Authors (as registered SciPost users): Florian List
Submission information
Preprint Link: scipost_202209_00003v1  (pdf)
Code repository: https://github.com/FloList/GCE_NN
Date accepted: 2022-11-28
Date submitted: 2022-09-01 22:16
Submitted by: List, Florian
Submitted to: SciPost Physics Proceedings
Proceedings issue: 14th International Conference on Identification of Dark Matter (IDM2022)
Ontological classification
Academic field: Physics
Specialties:
  • Gravitation, Cosmology and Astroparticle Physics
  • High-Energy Physics - Phenomenology
Approaches: Computational, Phenomenological

Abstract

The $\gamma$-ray Galactic Centre Excess (GCE) remains one of the few observed high-energy signals for which a dark matter (DM) origin is a plausible explanation. We present a deep learning-based analysis of the $\gamma$-ray sky in the Galactic Centre region, carefully accounting for the mathematical degeneracy between faint point-sources (PSs) such as millisecond pulsars (MSPs) and DM-like Poisson emission. Using recent models for the Galactic foregrounds, we find that relatively few bright PSs just below \textit{Fermi}'s detection threshold seem unlikely to explain the GCE, although we continue to find evidence for PSs. Looking ahead, further improvements in the modelling of the $\gamma$-ray sky will be crucial for distinguishing between a DM-like and point-like morphology of the signal.

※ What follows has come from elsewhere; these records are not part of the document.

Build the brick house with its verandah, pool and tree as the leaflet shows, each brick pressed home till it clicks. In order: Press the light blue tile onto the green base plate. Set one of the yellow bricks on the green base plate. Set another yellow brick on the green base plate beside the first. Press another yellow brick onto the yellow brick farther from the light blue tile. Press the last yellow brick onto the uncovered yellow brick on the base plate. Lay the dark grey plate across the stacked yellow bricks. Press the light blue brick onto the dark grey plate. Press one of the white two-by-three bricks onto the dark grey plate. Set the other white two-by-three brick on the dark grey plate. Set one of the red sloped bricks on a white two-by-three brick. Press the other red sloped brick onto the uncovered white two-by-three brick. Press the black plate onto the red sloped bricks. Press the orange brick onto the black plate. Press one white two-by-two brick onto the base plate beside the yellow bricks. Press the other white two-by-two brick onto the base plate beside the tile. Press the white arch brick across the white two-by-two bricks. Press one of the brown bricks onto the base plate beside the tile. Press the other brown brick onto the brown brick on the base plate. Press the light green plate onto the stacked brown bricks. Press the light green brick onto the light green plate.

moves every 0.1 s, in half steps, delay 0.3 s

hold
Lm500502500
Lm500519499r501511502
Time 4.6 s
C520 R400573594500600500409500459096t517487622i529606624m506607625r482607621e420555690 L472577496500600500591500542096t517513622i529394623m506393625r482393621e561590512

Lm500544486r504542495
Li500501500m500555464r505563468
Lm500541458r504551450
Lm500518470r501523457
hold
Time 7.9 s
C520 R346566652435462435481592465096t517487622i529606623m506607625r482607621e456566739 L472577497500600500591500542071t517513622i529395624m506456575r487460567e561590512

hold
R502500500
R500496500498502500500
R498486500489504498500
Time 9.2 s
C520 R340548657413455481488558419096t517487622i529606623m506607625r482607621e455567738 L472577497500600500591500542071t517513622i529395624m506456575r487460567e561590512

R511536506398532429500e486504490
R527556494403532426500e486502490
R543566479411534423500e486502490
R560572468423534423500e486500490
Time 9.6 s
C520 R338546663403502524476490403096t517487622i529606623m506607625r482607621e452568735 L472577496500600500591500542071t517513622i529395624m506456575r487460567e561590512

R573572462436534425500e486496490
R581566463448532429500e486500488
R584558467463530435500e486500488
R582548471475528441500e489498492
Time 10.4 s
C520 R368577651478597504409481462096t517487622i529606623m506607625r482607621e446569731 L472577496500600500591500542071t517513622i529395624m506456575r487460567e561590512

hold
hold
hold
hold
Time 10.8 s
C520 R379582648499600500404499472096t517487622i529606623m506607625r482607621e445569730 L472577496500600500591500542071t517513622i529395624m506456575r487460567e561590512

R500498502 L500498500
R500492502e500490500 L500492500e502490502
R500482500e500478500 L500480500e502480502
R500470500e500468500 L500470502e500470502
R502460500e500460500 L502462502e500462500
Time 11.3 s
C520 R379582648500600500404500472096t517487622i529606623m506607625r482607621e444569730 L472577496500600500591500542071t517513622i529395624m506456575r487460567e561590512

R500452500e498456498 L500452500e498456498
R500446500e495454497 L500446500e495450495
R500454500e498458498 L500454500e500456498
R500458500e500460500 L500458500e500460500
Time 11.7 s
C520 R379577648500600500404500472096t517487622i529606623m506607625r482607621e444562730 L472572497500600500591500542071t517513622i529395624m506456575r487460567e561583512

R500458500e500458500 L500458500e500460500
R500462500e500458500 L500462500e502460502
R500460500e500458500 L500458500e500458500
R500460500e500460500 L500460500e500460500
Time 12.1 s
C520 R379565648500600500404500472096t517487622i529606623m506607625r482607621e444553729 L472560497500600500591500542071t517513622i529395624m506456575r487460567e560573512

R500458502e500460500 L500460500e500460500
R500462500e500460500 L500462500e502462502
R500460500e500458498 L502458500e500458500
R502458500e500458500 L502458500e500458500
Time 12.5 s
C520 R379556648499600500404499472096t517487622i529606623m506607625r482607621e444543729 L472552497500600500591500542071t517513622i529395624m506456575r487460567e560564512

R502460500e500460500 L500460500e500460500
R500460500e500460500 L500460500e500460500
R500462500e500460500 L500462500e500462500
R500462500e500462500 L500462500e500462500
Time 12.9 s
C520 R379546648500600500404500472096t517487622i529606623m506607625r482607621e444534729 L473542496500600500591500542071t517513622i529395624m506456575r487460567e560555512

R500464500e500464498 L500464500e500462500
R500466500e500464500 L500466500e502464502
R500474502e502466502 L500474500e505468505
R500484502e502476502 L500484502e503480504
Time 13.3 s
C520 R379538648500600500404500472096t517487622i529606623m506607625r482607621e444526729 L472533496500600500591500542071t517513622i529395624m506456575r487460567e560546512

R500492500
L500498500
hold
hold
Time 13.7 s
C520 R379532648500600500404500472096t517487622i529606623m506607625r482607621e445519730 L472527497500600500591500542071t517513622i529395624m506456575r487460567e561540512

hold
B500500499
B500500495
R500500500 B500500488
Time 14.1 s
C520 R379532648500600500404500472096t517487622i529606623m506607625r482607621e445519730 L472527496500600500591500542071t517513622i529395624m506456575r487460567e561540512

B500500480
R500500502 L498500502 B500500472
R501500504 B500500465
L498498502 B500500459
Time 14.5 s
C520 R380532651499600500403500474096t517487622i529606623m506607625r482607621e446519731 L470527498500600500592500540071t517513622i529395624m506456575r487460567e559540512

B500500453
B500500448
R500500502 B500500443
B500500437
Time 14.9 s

Published as SciPost Phys. Proc. 12, 034 (2023)


Reports on this Submission

Report #1 by Anonymous (Referee 1) on 2022-10-21 (Invited Report)

  • Cite as: Anonymous, Report on arXiv:scipost_202209_00003v1, delivered 2022-10-21, doi: 10.21468/SciPost.Report.5947

Strengths

1. This study tries to study the puzzling origin of Galactic center gamma excess with convolutional neural networks. This is a novel method and definitely will lead to some interesting understandings of the problem.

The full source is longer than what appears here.